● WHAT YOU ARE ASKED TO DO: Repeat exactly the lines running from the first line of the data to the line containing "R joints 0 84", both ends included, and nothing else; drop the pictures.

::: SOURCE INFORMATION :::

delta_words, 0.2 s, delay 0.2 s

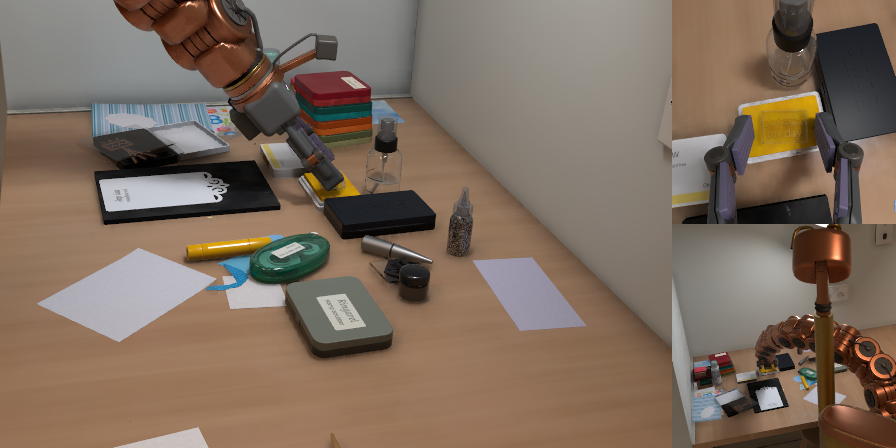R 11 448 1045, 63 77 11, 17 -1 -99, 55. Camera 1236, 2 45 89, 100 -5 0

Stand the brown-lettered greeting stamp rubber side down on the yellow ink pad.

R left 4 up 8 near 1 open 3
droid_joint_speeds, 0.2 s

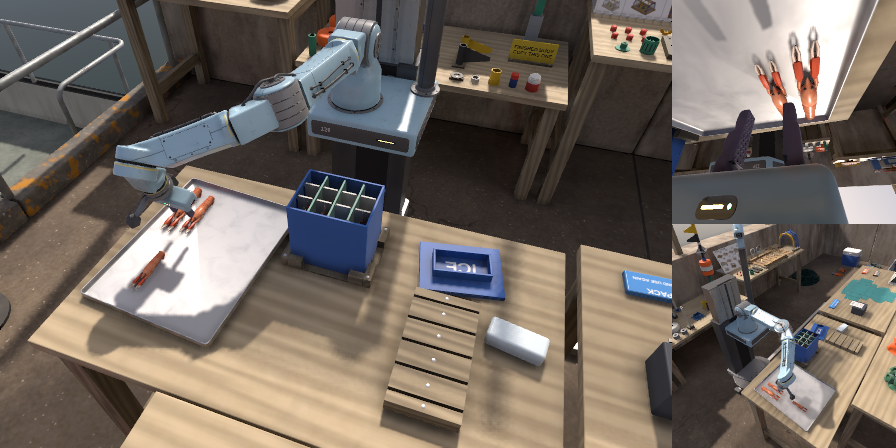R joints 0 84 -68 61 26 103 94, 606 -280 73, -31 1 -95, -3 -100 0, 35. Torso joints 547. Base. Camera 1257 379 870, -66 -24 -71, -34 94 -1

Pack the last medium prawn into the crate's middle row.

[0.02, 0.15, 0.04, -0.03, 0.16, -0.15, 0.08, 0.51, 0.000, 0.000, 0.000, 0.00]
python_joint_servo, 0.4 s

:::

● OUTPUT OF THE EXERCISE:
delta_words, 0.2 s, delay 0.2 s

R 11 448 1045, 63 77 11, 17 -1 -99, 55. Camera 1236, 2 45 89, 100 -5 0

Stand the brown-lettered greeting stamp rubber side down on the yellow ink pad.

R left 4 up 8 near 1 open 3
droid_joint_speeds, 0.2 s

R joints 0 84 -68 61 26 103 94, 606 -280 73, -31 1 -95, -3 -100 0, 35. Torso joints 547. Base. Camera 1257 379 870, -66 -24 -71, -34 94 -1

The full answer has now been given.